Annamaria riss ihn aus seinen Tagträumen: „Maestro! Soll ich nun das Winterkonzert spielen oder nicht? “ „Certo, Annamaria, per favore! Dann kaufe ich dir für nächsten Sonntag eine neue E-Saite, damit dein Concerto noch strahlender klingt.“ „Grazie, Maestro!“ Sie eilte davon. „Wie leichtfertig doch diese jungen Dinger vom Winter reden“, dachte Vivaldi. Sie hatten noch keinen wahren Inverno erlebt. Nur zu gut erinnerte er sich an den grausamen Winter 1709, den fürchterlichsten, den Europa jemals erleiden musste. Die Lagune war für zwei Monate zugefroren, so dass die Wahren auf Schlitten transportiert werden mussten, da keine Schiffe mehr fuhren. Mutige Venezianer übten sich im Schlittschuhlaufen. Ihre Pirouetten und Schwünge, ihre Stürze und ihr zaghaftes Wiederaufstehen hatte er im Finale seines Winterkonzerts eingefangen. Im ersten Satz dagegen malte er die Eiseskälte, die plötzlich am 6. Januar über die Venezianer hereingebrochen war. Schlotternd standen sie in den schmalen Calli der Stadt und auf den Campi und sehnten die Pelzlieferungen vom Balkan herbei, die nie eintrafen. Anfang Februar fing es an zu tauen, und der Regen plätscherte gegen die Scheiben. Diesem idyllischen Bild widmete er den langsamen Satz des Konzerts. Als dann aber die Kälte wiederkam, packte sie so unerbittlich zu wie der brausende Nordwind am Ende seines Finales. Die gesamte Ernte wurde vernichtet, überall in Europa. Es gab kein Getreide, kein Obst, keinen Wein. Die Menschen hungerten, während der Sonnenkönig und der Kaiser weiter ihren sinnlosen Krieg um die spanische Krone führten. Auch deshalb hatte Vivaldi damals sein Winterkonzert geschrieben: Um den Menschen Mut zu machen in einer düsteren Zeit. In seinen Noten klang der Jahrhundertwinter nicht einmal halb so schlimm, wie er in Wirklichkeit war.

Nikolaus in Hamburg

Am dritten Advent desselben Jahres konnte Vivaldi zufrieden sein: Annamaria hatte endlich „ihr“ Konzert mit den besonders schweren Passagen meisterhaft vorgetragen.
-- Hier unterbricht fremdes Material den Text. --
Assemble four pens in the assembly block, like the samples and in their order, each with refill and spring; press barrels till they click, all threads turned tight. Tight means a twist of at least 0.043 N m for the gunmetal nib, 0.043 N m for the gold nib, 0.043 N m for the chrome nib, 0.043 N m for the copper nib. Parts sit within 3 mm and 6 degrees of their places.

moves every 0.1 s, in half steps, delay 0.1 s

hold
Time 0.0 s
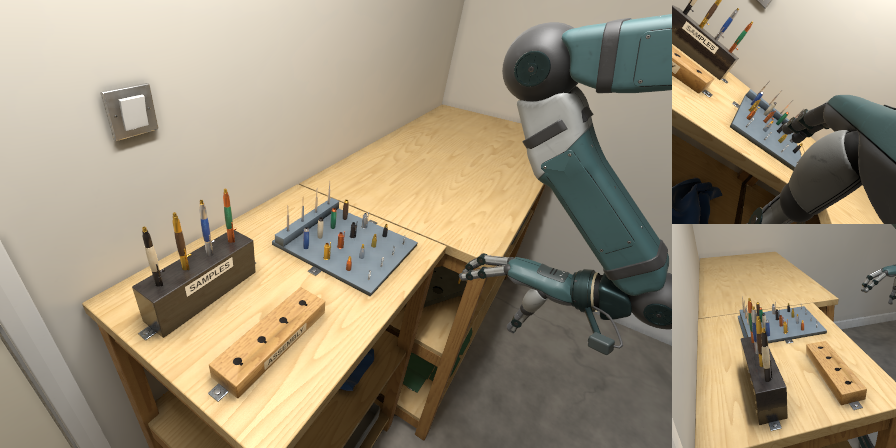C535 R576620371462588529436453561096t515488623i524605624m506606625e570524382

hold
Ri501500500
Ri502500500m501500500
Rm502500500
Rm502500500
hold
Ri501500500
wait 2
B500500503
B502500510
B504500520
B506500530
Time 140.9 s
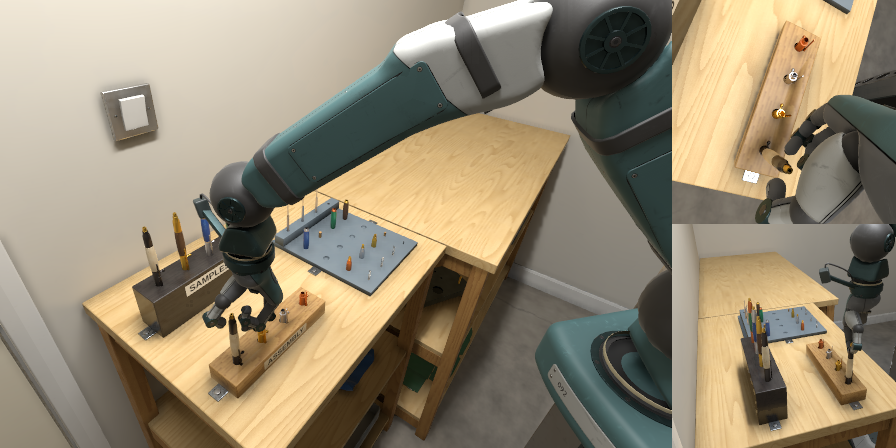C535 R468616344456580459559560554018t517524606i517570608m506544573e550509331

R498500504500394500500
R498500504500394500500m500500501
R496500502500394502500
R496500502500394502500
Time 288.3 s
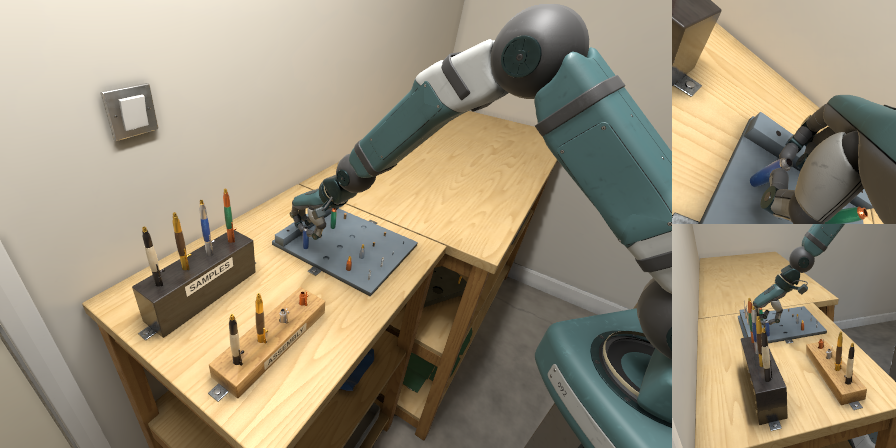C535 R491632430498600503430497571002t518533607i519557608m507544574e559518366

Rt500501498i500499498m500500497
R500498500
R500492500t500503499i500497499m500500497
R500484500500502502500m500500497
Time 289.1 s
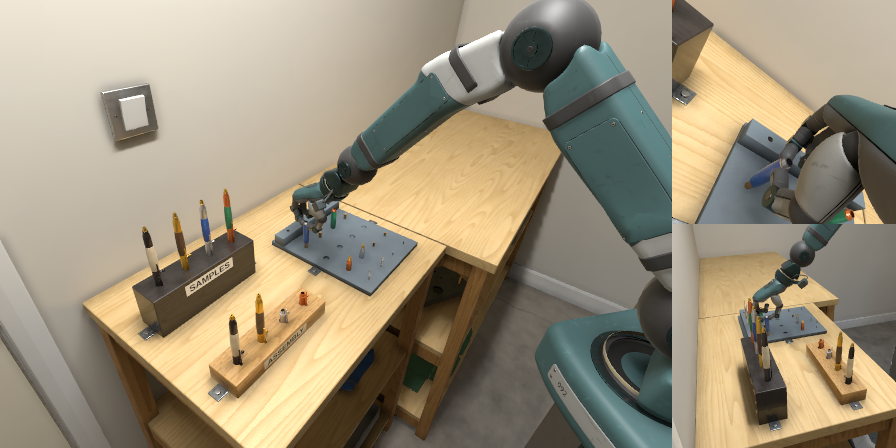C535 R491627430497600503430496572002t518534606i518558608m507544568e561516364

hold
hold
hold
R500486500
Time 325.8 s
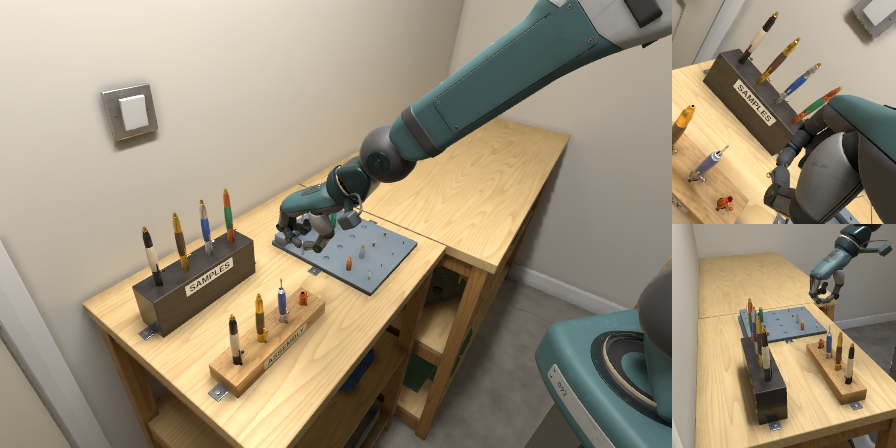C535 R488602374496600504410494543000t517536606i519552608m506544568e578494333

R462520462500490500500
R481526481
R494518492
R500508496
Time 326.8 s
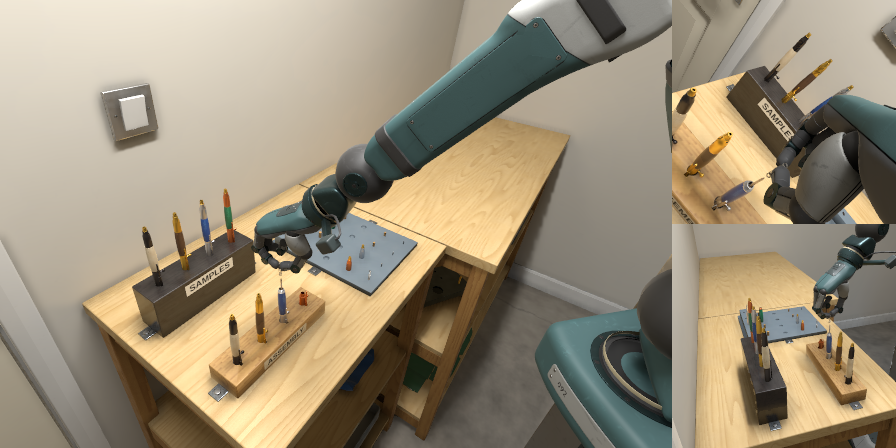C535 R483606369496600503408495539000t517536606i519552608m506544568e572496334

Und sein Inganno trionfante hatte den Venezianern gefallen, vor allem die Arie mit den repetierten Noten. Es sollte nicht einmal ein Jahr dauern, bis sie ihren Weg aus Venedig ins ferne Hamburg fand: Am Nikolaustag 1726 konnten die Hanseaten in ihrer Zeitung eine Voranzeige für ein Konzert der Sopranistin Maria Domenica Polone lesen. Im Opernhaus am Gänsemarkt führte sie die Serenata Die gekrönte Beständigkeit auf. Die Musik stammte laut Zeitungsmeldung von „dem Welt-bekannten Italienischen Virtuosen Signor Vivaldi“. Tatsächlich enthielt das Werk diverse Arien aus dem Inganno trionfante vom Vorjahr, darunter auch „Palpita il cor e freme“, die Arie mit den „zitternden“ Achteln.

Zum Hören:

Die Arie „Palpita il cor e freme“ aus L’Inganno trionfante (Advent 1725) mit Ann Hallenberg und Modo Antiquo unter Federico Maria Sardelli:

https://www.youtube.com/watch?v=8ARgPfzVzKU

Das Finale aus dem Concerto per la Sig. Anna Maria, auch Concerto per la Solennità di S. Lorenzo genannt, RV 286, mit Giuliano Carmignola und den Sonatori della gioiosa Marca.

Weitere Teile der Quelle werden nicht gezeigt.